Kirchhoff-Love / Koiter shell

1. Kinematics

The Kirchhoff-Love kinematic assumption prevents transverse shear strain by constraining the cross-section to remain normal to the shell's midsurface during deformation.

\[\Phi(\xi^1,\xi^2,\xi^3) = \phi(\xi^1,\xi^2) + \xi^3\hat{\mathbf{a}}_3(\xi^1,\xi^2)\]

where $\hat{\mathbf{a}}_3$ is the unit normal to the midsurface.
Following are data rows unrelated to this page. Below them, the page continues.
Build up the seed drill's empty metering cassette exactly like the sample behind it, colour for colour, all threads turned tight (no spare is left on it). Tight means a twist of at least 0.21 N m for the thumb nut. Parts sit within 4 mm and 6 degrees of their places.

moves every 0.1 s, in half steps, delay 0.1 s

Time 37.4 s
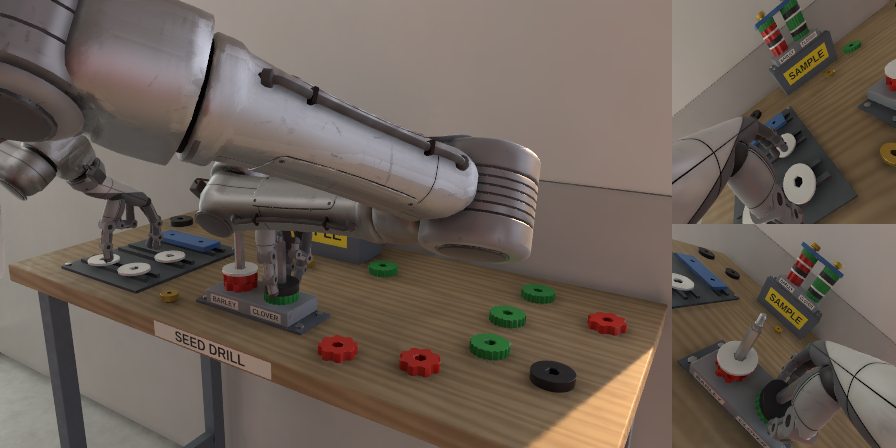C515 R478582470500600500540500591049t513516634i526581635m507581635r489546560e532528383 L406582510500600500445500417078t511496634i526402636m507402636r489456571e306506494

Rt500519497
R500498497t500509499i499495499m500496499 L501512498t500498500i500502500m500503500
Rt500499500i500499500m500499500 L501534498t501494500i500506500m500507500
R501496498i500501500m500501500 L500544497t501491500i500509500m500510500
The surface basis vector are given by

\[\begin{split} \mathbf{g}_\alpha &= \frac{\partial \Phi(\xi^1,\xi^2)}{\partial \xi^\alpha} = \frac{\partial}{\partial\xi^\alpha}\left[\phi(\xi^1,\xi^2) + \xi^3\hat{\mathbf{a}}_3(\xi^1,\xi^2)\right]\\ &= \mathbf{a}_\alpha + \xi^3 \hat{\mathbf{a}}_{3,\alpha} \\ \mathbf{g}_3 &= \frac{\partial}{\partial\xi^3}\left[\phi(\xi^1,\xi^2) + \xi^3\hat{\mathbf{a}}_3(\xi^1,\xi^2)\right] =\hat{\mathbf{a}}_3 \end{split}\]
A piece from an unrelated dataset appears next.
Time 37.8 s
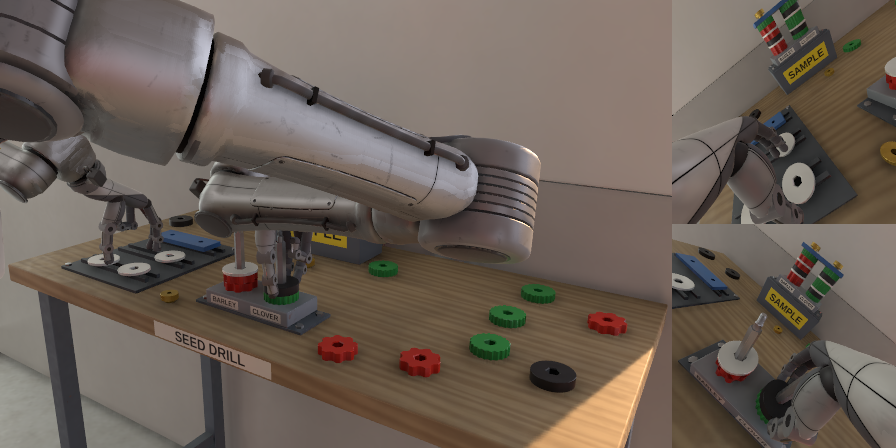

using the definition of $\mathbf{a}_\alpha$. From this, we can get the components of the metric tensor

\[\begin{split} g_{\alpha\beta} &= \mathbf{g}_\alpha \cdot \mathbf{g}_\beta = (\mathbf{a}_\alpha + \xi^3 \hat{\mathbf{a}}_{3,\alpha}) \cdot (\mathbf{a}_\beta + \xi^3 \hat{\mathbf{a}}_{3,\beta})\\ &= a_{\alpha\beta} + \xi^3 (\mathbf{a}_\alpha \cdot \hat{\mathbf{a}}_{3,\beta} + \hat{\mathbf{a}}_{3,\alpha} \cdot \mathbf{a}_\beta) + (\xi^3)^2 \hat{\mathbf{a}}_{3,\alpha} \cdot \hat{\mathbf{a}}_{3,\beta}\\ &= a_{\alpha\beta} - 2\xi^3 b_{\alpha\beta} + (\xi^3)^2 c_{\alpha\beta}\\ g_{\alpha 3} &= g_{3\alpha} = \hat{\mathbf{a}}_{3}\cdot(\mathbf{a}_\alpha + \xi^3 \hat{\mathbf{a}}_{3,\alpha}) = 0\\ g_{33} &= \hat{\mathbf{a}}_{3} \cdot \hat{\mathbf{a}}_{3}= 1. \end{split}\]

since $\hat{\mathbf{a}}_3 \cdot \mathbf{a}_\alpha = 0$ and $\hat{\mathbf{a}}_{3}\cdot\hat{\mathbf{a}}_{3,\alpha} = \frac{1}{2} (\hat{\mathbf{a}}_{3}\cdot\hat{\mathbf{a}}_{3})_{,\alpha} = 0$.

A common assumption made in shells is to omit the $(\xi^3)^2$ term in $g_{\alpha\beta}$, this assumption is called the Love–Kirchhoff strain assumption and requires the smallest radius of curvature of the shell $R_\text{min}>t/2$ where $t$ is the shell's thickness, see Ciarlet [2].

Using the components of the metric tensor, we can compute the Green-Lagrange strain tensor

\[\begin{split} e_{\alpha\beta} &= \frac{1}{2} (g_{\alpha\beta} - G_{\alpha\beta}) = \frac{1}{2} (a_{\alpha\beta} - 2\xi^3 b_{\alpha\beta} - A_{\alpha\beta} + 2\xi^3 B_{\alpha\beta})\\ & = \frac{1}{2} (a_{\alpha\beta} - A_{\alpha\beta}) - \xi^3 (b_{\alpha\beta} - B_{\alpha\beta}) \\ & = \gamma_{\alpha\beta} + \xi^3 \kappa_{\alpha\beta} \\ e_{\alpha 3} &= e_{3\alpha} = 0 \\ e_{33} &= 0 \end{split}\]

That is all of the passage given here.